'$28K in 28 Days'
EPHRATA — For $28, you can buy a couple days’ worth of groceries, two or three fast food lunches or maybe a respectable bottle of wine. But if 1,000 people chip in $28, His Helping Hands can have its own kitchen.
At the beginning of the month, the Columbia Basin Foundation kicked off its 28K in 28 Days campaign, encouraging Basin residents to chip in $28 each to support the nonprofit.
“We need $200,000 … and my goal was to get all of it by March 1,” said Corinne Isaak, executive director of the Columbia Basin Foundation. “I just felt that we needed to get to the finish line. Out of that $200,000 that we needed to raise over the wintertime, we're down to $28,000. We want to put an all-call out to community members so that they understand the project and His Helping Hands, and then they can be a part of something for $28.”

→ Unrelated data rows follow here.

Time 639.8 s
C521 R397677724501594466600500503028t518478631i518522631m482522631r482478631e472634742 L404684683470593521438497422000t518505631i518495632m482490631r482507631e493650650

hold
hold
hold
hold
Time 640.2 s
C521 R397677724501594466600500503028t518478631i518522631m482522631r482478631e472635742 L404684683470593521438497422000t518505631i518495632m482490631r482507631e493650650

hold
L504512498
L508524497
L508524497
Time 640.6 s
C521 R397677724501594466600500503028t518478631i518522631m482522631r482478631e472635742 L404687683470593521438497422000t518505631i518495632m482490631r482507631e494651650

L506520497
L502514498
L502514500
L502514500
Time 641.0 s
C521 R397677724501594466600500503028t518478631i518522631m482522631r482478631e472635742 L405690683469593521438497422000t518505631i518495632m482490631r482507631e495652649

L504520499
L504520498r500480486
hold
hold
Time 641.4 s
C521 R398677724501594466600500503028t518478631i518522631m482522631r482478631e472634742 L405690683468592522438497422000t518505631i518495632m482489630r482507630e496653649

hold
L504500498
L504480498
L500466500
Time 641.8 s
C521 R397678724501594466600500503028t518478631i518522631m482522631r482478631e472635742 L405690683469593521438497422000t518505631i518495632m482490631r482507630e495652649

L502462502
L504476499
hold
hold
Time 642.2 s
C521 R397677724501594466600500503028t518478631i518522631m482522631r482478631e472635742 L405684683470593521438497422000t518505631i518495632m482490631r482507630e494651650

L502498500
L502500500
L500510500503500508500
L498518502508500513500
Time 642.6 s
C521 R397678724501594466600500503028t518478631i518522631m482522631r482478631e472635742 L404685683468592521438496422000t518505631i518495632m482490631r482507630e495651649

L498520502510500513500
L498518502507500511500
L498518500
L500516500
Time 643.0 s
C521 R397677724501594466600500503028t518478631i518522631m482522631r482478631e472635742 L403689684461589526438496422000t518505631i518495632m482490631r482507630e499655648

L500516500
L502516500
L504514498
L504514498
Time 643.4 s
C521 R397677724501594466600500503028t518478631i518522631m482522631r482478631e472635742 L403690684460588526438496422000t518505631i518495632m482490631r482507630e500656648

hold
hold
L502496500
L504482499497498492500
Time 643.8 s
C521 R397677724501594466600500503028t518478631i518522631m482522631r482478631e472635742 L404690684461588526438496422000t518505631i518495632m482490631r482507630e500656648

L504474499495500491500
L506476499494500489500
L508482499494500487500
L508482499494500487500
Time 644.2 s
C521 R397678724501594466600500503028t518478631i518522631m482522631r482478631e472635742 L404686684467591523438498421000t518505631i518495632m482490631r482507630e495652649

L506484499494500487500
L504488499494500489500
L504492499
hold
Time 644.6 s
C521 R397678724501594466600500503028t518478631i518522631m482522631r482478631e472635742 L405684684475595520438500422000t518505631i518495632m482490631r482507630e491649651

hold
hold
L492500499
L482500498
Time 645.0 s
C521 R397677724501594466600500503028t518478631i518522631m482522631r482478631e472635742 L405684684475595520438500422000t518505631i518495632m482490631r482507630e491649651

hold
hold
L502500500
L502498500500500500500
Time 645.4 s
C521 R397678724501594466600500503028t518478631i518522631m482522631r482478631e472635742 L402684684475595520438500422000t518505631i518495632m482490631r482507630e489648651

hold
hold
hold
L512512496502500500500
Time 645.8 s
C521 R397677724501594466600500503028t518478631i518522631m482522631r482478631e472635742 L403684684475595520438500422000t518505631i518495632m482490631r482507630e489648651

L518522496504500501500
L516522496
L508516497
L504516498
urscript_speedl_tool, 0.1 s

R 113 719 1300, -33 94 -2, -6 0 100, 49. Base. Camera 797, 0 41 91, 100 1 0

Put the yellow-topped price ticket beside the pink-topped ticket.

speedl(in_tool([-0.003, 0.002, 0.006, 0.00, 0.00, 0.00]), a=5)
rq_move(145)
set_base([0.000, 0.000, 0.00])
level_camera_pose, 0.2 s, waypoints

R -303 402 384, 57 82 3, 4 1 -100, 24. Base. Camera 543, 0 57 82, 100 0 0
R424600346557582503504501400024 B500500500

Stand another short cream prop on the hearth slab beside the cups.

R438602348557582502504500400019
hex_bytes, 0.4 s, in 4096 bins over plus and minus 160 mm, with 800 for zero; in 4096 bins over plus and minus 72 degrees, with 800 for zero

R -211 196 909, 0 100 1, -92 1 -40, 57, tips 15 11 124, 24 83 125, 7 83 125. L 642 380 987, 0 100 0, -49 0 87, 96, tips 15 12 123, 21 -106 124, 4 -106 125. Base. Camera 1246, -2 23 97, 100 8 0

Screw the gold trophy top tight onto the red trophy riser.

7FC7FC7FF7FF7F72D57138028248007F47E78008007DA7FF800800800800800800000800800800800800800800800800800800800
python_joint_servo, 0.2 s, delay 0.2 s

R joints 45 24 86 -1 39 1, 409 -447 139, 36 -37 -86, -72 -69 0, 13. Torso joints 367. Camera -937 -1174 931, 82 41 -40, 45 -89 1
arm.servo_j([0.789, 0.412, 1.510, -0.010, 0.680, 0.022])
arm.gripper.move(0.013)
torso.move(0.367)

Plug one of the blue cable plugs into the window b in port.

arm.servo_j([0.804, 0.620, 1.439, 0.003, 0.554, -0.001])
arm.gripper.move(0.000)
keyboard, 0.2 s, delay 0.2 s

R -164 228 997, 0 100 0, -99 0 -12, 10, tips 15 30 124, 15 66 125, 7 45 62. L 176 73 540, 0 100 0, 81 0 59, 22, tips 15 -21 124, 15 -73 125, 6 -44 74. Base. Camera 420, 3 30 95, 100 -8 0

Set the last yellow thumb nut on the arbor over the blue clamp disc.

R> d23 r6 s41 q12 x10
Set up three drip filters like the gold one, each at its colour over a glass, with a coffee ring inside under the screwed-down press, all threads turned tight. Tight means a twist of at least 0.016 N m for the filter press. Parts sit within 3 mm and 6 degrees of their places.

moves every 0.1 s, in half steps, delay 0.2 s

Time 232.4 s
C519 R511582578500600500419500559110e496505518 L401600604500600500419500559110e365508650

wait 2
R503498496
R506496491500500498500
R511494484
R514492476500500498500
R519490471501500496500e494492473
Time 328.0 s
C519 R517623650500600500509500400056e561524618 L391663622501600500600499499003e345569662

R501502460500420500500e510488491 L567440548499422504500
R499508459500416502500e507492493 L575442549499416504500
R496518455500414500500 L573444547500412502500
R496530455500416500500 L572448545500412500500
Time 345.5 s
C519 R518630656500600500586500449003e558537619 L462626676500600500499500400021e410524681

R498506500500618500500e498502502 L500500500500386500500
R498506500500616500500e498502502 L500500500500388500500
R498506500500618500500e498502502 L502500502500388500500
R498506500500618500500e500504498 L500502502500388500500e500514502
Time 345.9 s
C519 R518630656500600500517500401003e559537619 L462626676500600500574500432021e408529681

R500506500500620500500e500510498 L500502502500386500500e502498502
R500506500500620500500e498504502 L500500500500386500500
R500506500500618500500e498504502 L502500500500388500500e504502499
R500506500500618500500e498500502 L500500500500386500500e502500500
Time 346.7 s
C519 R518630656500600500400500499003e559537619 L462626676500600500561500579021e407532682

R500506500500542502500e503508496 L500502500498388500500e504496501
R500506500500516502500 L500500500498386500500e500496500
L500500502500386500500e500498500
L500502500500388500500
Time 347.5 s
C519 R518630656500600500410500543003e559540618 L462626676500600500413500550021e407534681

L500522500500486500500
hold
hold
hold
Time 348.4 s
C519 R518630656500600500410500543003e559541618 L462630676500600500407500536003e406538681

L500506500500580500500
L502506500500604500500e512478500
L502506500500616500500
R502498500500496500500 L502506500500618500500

“We had not really gone out to the community (before) because we’ve been applying for grants, and we’ve been working with corporate donors and some larger private donors,” Isaak said. “But it was time because some people drive by and they go ‘What’s going on in there?’ So, we need to have support from the community to get to the finish line.”
His Helping Hands started out in 2011 helping people in need with warm coats and a Christmas dinner, and in November 2024 they moved into half of the former Grant County Journal building, with Crossroads Pregnancy Resource Center on the other side. The Columbia Basin Foundation was instrumental in adapting the building for both organizations.
“We received some large ARPA grants for nonprofits to renovate the building,” Isaak said. “Our first phase was the Crossroads side … And then our second phase was to get the entry, the laundry, the coat closet, everything done for His Helping Hands. We finished that utilizing grants, and the third phase is to create the industrial kitchen and gathering room.”
His Helping Hands offers winter clothing, sleeping bags and hygiene packs for people in need November through February, as well as showers and laundry facilities and a once-a-month free lunch. The planned kitchen and gathering room will let the volunteers serve a free meal to the public every day, said His Helping Hands founder Dawn Prince.
“We couldn’t do a commercial kitchen because the price was astronomical for that,” Prince said. “We are able to do a full kitchen with residential appliances that will meet all the standards to be able to serve meals to the public.”
The new space will seat 35 people, even while the rest of the center’s operations are going on, Prince said.
“We (will) have the ability to make to-go meals, (for when) people have got their kids and they’re not necessarily going to want to sit down and have a meal, but they’ll take it to go,” Prince said.
The campaign will run through March 1 online, and received a handful of donations as of Thursday. Donors can visit www.cbfcommunity.org or scan the QR code.
“If everybody does a little, we gain a lot,” Isaak said.